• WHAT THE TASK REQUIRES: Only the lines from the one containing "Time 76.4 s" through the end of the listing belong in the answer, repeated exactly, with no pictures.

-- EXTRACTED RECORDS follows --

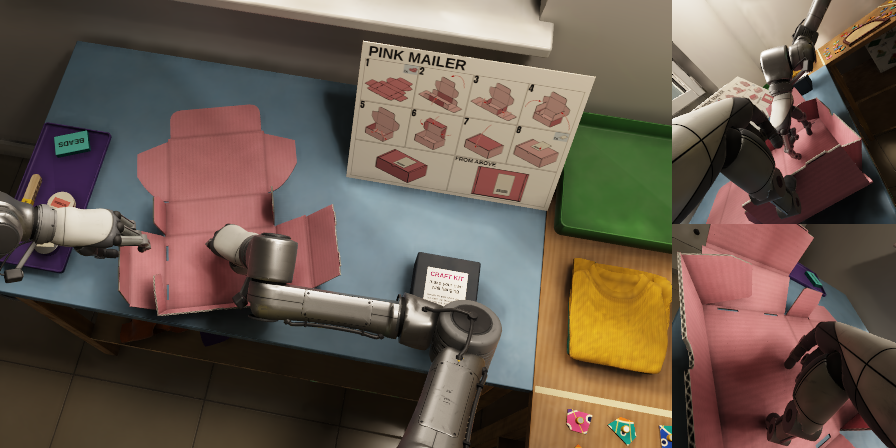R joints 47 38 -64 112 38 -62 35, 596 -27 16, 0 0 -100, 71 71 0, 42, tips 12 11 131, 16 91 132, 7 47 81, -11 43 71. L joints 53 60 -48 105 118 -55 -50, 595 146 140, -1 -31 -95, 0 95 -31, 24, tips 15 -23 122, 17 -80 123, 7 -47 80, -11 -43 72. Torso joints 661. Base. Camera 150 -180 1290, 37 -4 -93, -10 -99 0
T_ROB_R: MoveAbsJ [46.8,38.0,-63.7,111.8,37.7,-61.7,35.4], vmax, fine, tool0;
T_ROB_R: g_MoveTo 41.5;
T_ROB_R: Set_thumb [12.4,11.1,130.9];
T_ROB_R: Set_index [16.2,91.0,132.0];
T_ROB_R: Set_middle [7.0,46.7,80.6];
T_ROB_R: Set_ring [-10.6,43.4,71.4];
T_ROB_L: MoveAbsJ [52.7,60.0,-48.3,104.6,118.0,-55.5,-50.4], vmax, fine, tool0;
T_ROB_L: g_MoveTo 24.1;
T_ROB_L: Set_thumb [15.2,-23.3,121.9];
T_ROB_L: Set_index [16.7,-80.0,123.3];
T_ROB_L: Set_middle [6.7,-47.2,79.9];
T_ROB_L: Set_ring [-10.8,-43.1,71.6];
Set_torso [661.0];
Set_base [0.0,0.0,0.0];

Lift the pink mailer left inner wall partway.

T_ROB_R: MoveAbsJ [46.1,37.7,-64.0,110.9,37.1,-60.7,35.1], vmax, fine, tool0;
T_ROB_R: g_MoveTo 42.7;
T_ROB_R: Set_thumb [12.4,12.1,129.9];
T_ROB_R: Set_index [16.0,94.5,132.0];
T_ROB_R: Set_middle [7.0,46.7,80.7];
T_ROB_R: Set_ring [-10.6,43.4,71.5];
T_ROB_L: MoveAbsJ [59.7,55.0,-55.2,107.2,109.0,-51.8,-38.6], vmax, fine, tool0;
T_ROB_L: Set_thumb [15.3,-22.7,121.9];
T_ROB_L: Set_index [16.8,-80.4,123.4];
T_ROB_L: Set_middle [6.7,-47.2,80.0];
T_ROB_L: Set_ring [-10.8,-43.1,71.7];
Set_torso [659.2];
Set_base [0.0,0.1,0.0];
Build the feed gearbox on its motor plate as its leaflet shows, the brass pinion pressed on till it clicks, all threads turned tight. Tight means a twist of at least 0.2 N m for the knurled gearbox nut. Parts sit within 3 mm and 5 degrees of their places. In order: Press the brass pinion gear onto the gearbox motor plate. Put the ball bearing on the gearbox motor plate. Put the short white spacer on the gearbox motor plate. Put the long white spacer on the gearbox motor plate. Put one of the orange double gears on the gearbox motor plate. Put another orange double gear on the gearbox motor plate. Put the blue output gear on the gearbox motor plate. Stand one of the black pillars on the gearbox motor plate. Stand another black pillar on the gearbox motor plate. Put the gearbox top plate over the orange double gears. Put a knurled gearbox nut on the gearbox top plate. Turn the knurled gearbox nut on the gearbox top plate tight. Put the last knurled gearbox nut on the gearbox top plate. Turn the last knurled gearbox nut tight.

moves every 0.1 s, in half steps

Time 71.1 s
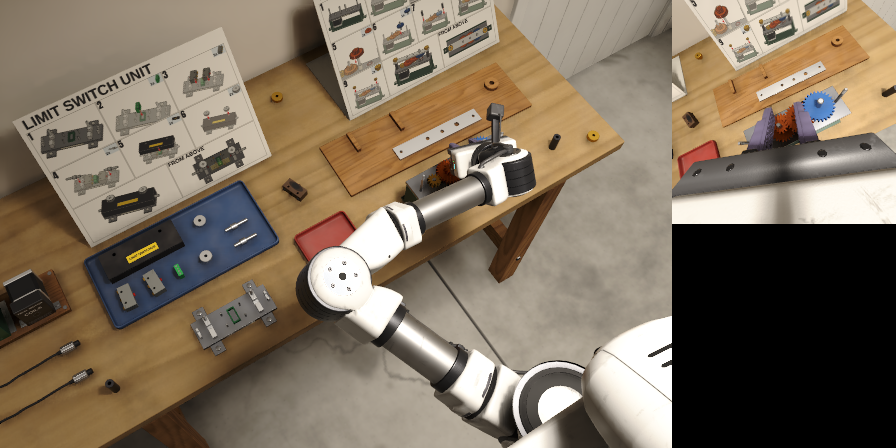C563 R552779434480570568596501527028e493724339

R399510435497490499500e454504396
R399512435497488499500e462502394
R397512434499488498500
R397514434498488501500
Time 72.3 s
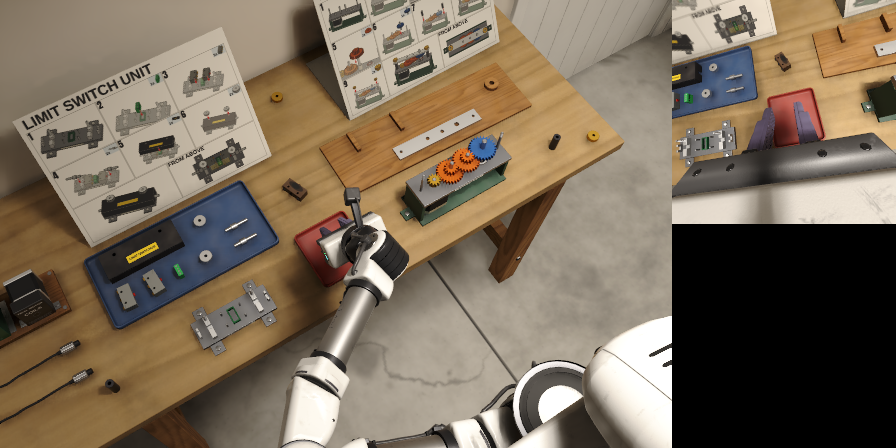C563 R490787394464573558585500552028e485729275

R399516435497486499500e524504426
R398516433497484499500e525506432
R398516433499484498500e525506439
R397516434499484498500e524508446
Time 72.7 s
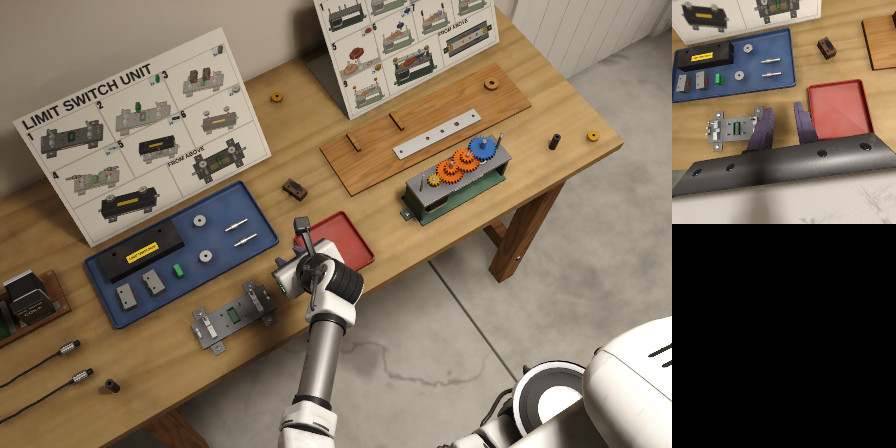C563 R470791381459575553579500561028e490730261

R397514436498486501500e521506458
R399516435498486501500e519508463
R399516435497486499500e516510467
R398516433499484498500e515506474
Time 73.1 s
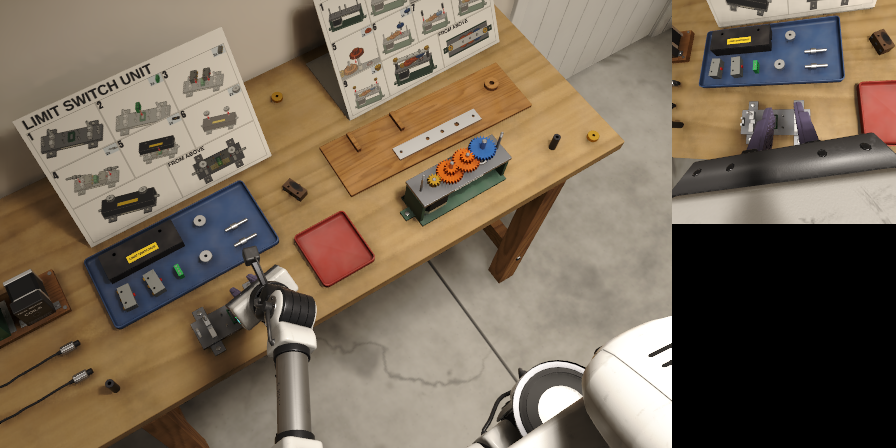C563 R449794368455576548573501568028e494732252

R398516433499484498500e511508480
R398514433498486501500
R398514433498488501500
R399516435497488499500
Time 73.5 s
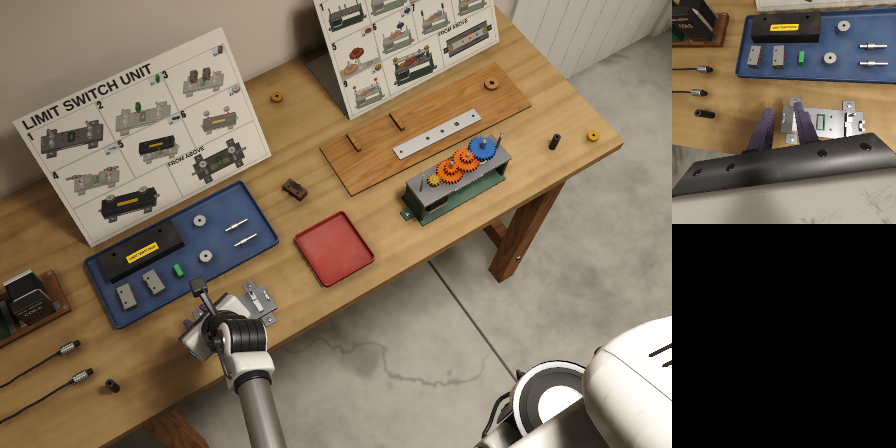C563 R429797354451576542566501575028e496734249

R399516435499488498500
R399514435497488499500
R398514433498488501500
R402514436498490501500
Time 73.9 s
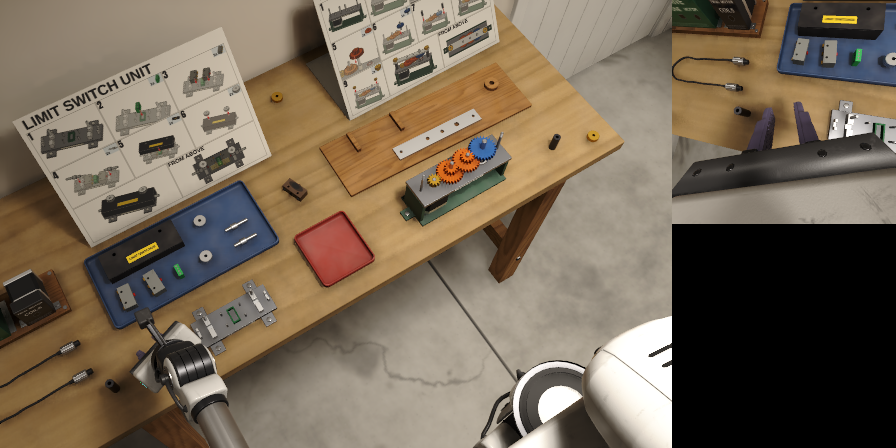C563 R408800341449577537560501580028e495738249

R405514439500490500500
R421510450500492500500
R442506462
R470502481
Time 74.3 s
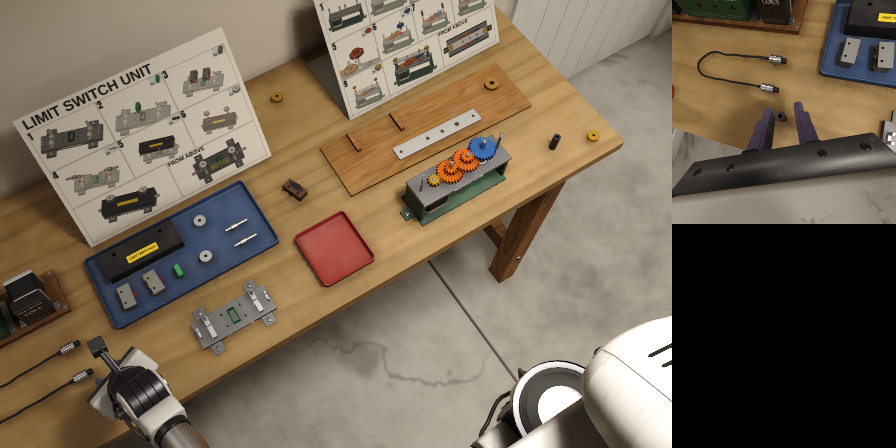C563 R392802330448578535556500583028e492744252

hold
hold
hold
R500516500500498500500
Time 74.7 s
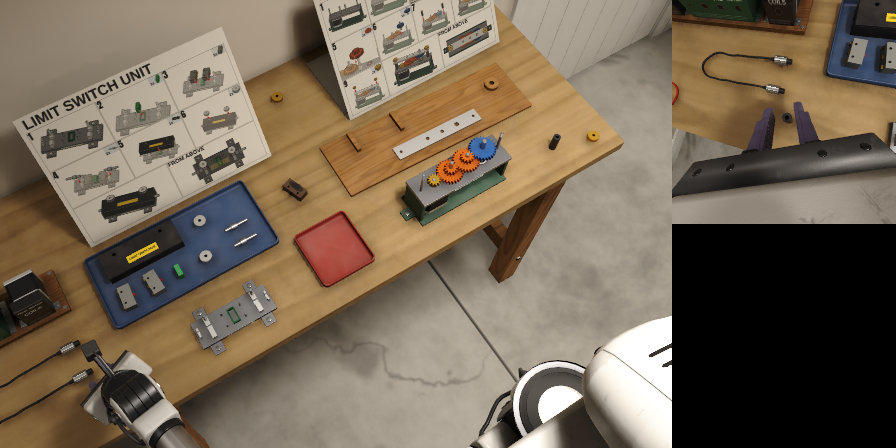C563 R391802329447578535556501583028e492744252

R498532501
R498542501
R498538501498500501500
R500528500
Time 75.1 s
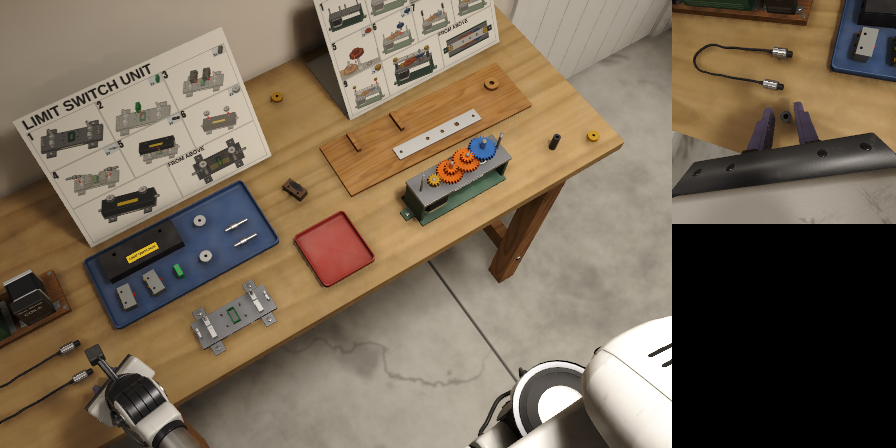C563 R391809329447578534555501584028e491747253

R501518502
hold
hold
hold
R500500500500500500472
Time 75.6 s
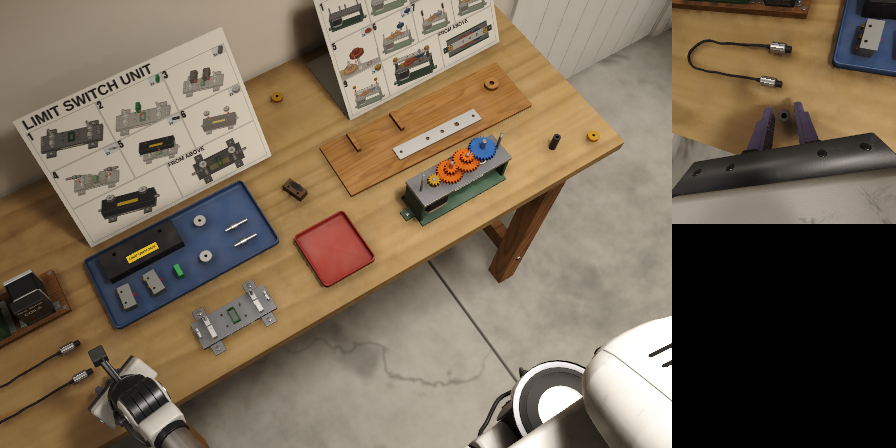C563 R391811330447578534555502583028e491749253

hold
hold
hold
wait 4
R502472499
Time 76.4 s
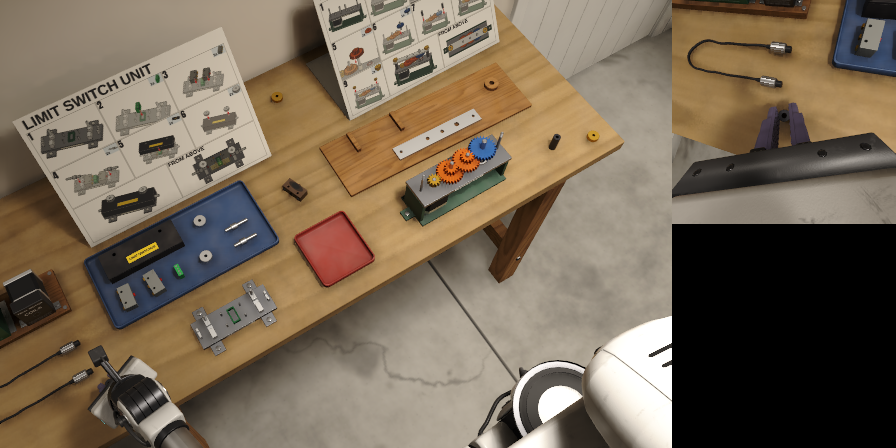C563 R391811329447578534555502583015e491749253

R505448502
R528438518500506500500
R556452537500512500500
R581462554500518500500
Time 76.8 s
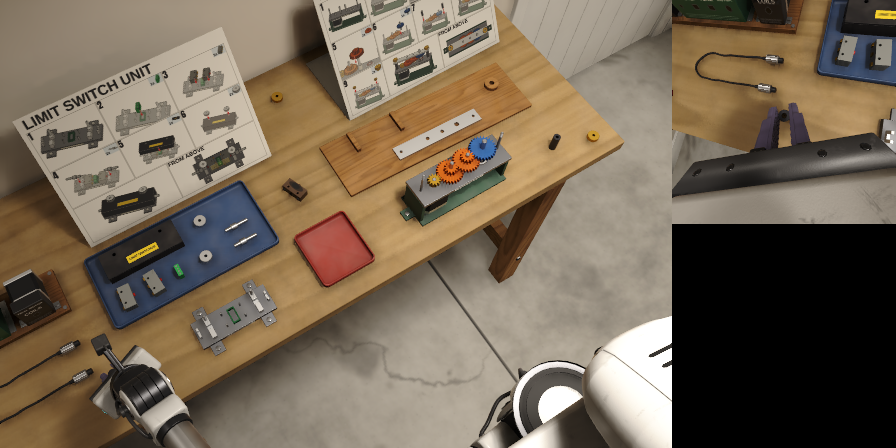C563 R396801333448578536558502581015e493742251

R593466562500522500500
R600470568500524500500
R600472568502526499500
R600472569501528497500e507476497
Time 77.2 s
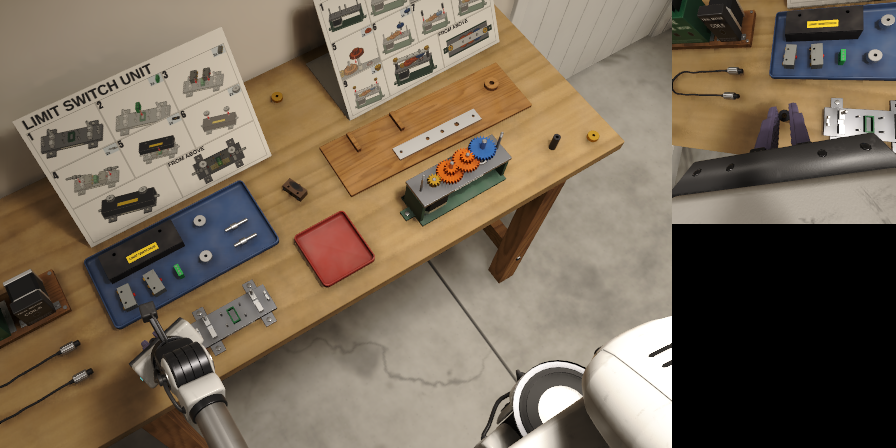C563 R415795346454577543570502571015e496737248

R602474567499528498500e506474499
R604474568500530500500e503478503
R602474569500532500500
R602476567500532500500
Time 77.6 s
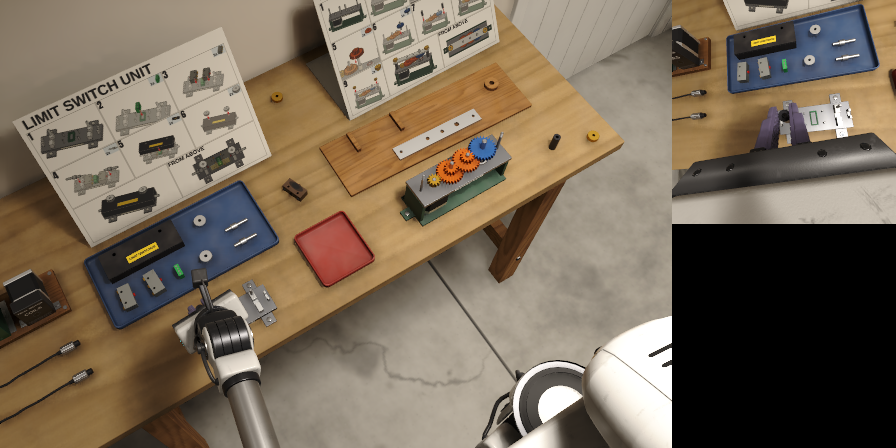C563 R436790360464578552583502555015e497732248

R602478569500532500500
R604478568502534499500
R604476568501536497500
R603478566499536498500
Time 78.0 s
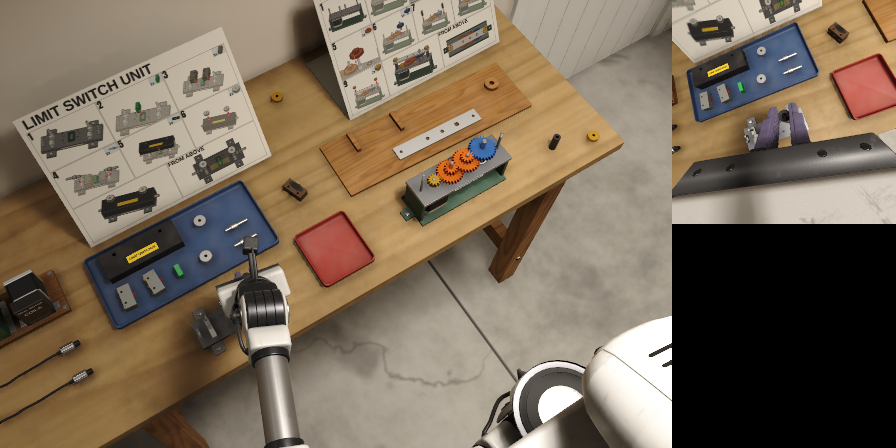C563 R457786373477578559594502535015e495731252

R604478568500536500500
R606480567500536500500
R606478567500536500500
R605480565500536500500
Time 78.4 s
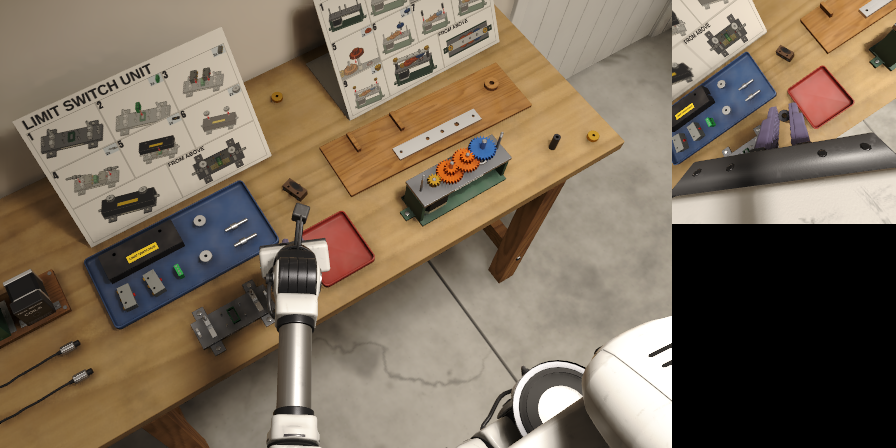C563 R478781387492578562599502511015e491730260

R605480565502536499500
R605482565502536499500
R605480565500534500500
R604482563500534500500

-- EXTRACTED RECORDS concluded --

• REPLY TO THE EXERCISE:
Time 76.4 s
C563 R391811329447578534555502583015e491749253

R505448502
R528438518500506500500
R556452537500512500500
R581462554500518500500
Time 76.8 s
C563 R396801333448578536558502581015e493742251

R593466562500522500500
R600470568500524500500
R600472568502526499500
R600472569501528497500e507476497
Time 77.2 s
C563 R415795346454577543570502571015e496737248

R602474567499528498500e506474499
R604474568500530500500e503478503
R602474569500532500500
R602476567500532500500
Time 77.6 s
C563 R436790360464578552583502555015e497732248

R602478569500532500500
R604478568502534499500
R604476568501536497500
R603478566499536498500
Time 78.0 s
C563 R457786373477578559594502535015e495731252

R604478568500536500500
R606480567500536500500
R606478567500536500500
R605480565500536500500
Time 78.4 s
C563 R478781387492578562599502511015e491730260

R605480565502536499500
R605482565502536499500
R605480565500534500500
R604482563500534500500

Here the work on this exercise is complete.